From an edition limited to 300 copies, this copy stamped "88." A presentation copy, inscribed by both the translator, Mrs. Edward Ayer, and her noted collector husband: "To Rollin D. Salesbury, with regards of the Translator...And best wishes and love of Edward E. Ayer." This important work, edited by Mrs. Edward Ayer, translates the memorial of Franciscan Alonso Benavides, the best account of early 17th-century New Mexico. Extensive notes by Charles F. Lummis and Frederick Webb Hodge supplement the narrative. Of the greatest interest, however, are the extraordinary gravure illustrations from photographs by Adam Clark Vroman and Charles F. Lummis. These show Indian sites and churches – or ruins of churches – in New Mexico, as well as New Mexico landscape. Beautifully printed by the firm of John Andrew & Son of Chicago, they are an overlooked photographic treasure trove from two notable 20th-century photographers of New Mexico. GRAFF 250. $1000.
First Printing of Any Portion
of the Bible in the Delaware Language13. [Bible in Delaware]: THE THREE EPISTLES OF THE APOSTLE JOHN.... New-York: Pr. for the American Bible Society, D. Fanshaw, printer, 1818. 21pp., all page numbers duplicated, in parallel English and Delaware on opposite pages. Contemporary half sheep and marbled boards.
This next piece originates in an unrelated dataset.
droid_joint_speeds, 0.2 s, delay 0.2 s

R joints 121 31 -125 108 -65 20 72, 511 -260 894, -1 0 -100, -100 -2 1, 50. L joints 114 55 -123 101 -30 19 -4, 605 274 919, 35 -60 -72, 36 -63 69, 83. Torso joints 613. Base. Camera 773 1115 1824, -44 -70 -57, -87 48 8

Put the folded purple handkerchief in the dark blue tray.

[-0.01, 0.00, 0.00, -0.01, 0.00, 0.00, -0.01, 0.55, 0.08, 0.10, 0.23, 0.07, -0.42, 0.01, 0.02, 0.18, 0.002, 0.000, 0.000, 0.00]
About half the backstrip is perished and the spine is now reinforced with archival tissue. Internally clean.
Christian Frederick Dencke was a Moravian missionary among the Delaware Indians. He had the distinction of seeing his translation of John’s Epistles become the first portion of the Bible to be translated and printed in the Delaware language. His translations of the Gospels of John and Matthew remain in manuscript to this day. The text in Delaware appears on the left-hand page and the English is opposite. DARLOW & MOULE 3247. AYER INDIAN LINGUISTICS (DELAWARE) 2. PILLING, PROOF-SHEETS 1020. SIEBERT SALE 79. $1800.
Moravian Mission, 1876
14. [Bible in Eskimo]: TESTAMENTITAK TAMAEDSA NALEGAPTA PIULIJIPTA JÊSUSIB KRISTUSIB APOSTELINGITALO PINIARNINGIT AJOKERTUSINGILLO. Stoplen: Gustav Winterib Nênilauktangit, 1876-1878. [4],282,225pp. Large octavo. Original blind-tooled leather. Rubbed at extremities and spine, hinges worn. Internally clean. A very good copy.
"Printed for the British and Foreign Bible Society in London, for the use of the Moravian Mission in Labrador." The first section, containing Gospels and Acts, first appeared in 1876. The second part, Romans to Revelations, was printed in 1878, and includes a list of errata to the first part and a note. Early editions of Gospels were published in 1810, 1813, and 1839; Acts in 1816; and Epistles in 1819. A revised edition of the whole New Testament was published for the first time in one volume in 1840. (See Darlow & Moule 3508-11, 3515, 3516.) Not in Ayer. PILLING, ESKIMO, p.89. BANKS, p.76. LANDE, MORAVIAN MISSIONS 59. EVANS 303. DARLOW & MOULE 3522. $1850.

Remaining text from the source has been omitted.